Revert or cancel a sale
Undo a completed sale (refund) or a pending one — reason required, audit kept.
Overview
Once a sale is paid, cancelling isn't an option — use Revert Sale to refund it. Pending bills (not yet paid) are removed with Cancel Sale instead. Reverting is a refund: it flips the sale status to REVERTED, reverses the payment, and puts the inventory back on the shelf. A reason is required for revert and is saved to the audit trail visible in the Dashboard.
When to use it
- Customer returning a product for a refund
- Staff error — wrong item or wrong quantity was rung up
- Duplicate charge — same sale put through twice by mistake
- Clearing a pending bill that the customer never came back to settle
How to use it
Video tutorial coming soon
- Open the drawer menu and tap Bills (for a paid sale) or Pending Bills (for an unpaid one).

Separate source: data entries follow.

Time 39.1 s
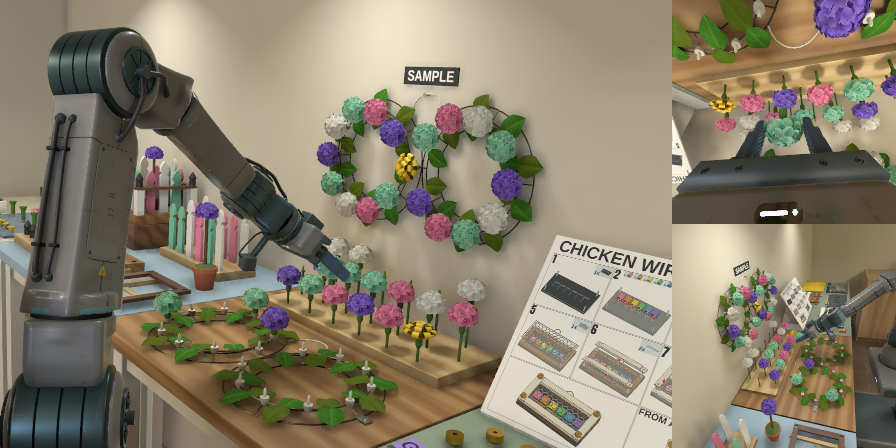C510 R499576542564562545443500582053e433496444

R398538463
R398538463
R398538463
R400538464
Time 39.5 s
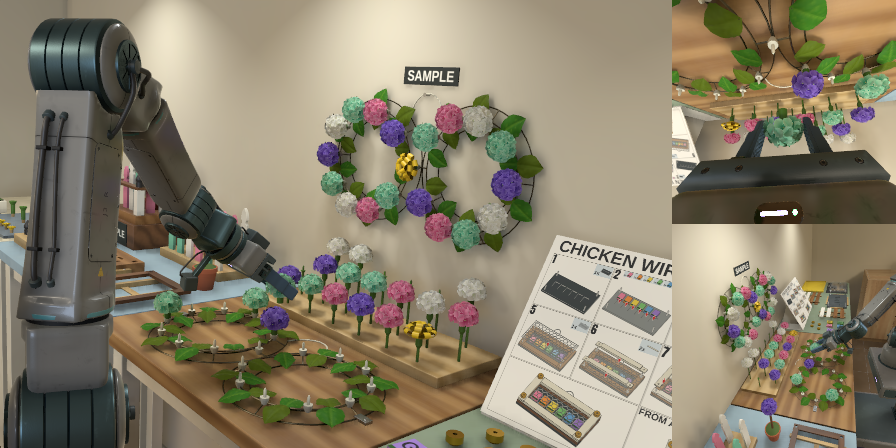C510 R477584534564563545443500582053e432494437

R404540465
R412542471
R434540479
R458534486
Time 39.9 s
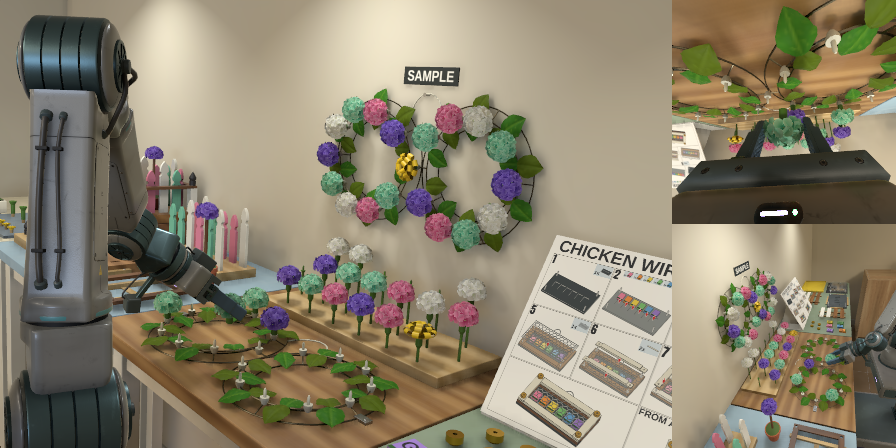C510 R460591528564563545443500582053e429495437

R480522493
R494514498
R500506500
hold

- Tap the sale to open the sale detail modal.
- Pick the action:
- For paid sales, tap Revert Sale (red action tile).
- For pending sales, tap Cancel Order (red action tile).
- For a revert, type a reason into the text box — the sale won't submit without one.

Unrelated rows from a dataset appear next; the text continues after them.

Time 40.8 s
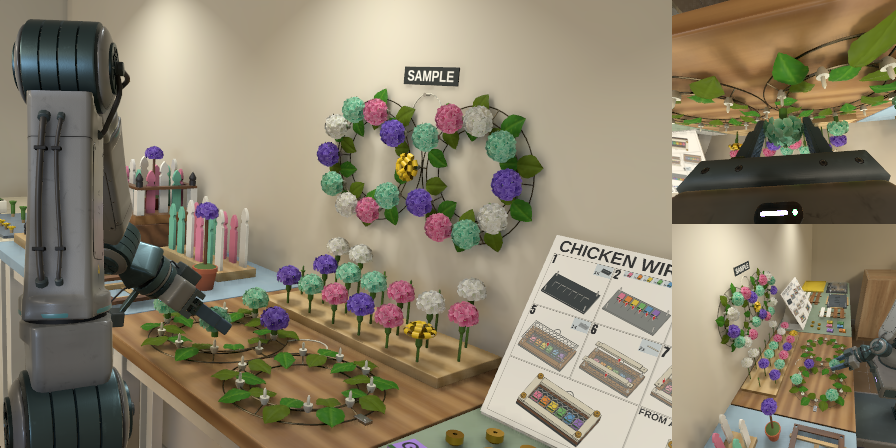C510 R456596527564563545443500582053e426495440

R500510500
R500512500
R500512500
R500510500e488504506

- Tap Revert Sale (or Cancel Sale) at the bottom of the modal to confirm. The confirm dialog warns that the action is not reversible.
- On revert of a cash sale, the cash drawer opens automatically so the cashier can return the cash to the customer.
Tips & gotchas
- A reverted sale stays in Bills with a REVERTED status — the row doesn't vanish. That's on purpose, so the audit trail is intact. Use the Only Paid Bills filter if you just want the clean list.
- Reverting returns inventory to stock automatically — no separate reconcile step needed.
- The reason you type is visible to managers in the Dashboard's audit trail — write something meaningful ("customer returned item, unopened" beats "oops").
- Reverting a sale that used loyalty points also refunds the points back to the customer's balance.
- Reverting a prescription sale rolls back the customer's daily dosage usage for that day.
- Revert is permanent — there's no "un-revert". If a customer changes their mind again, ring up a new sale.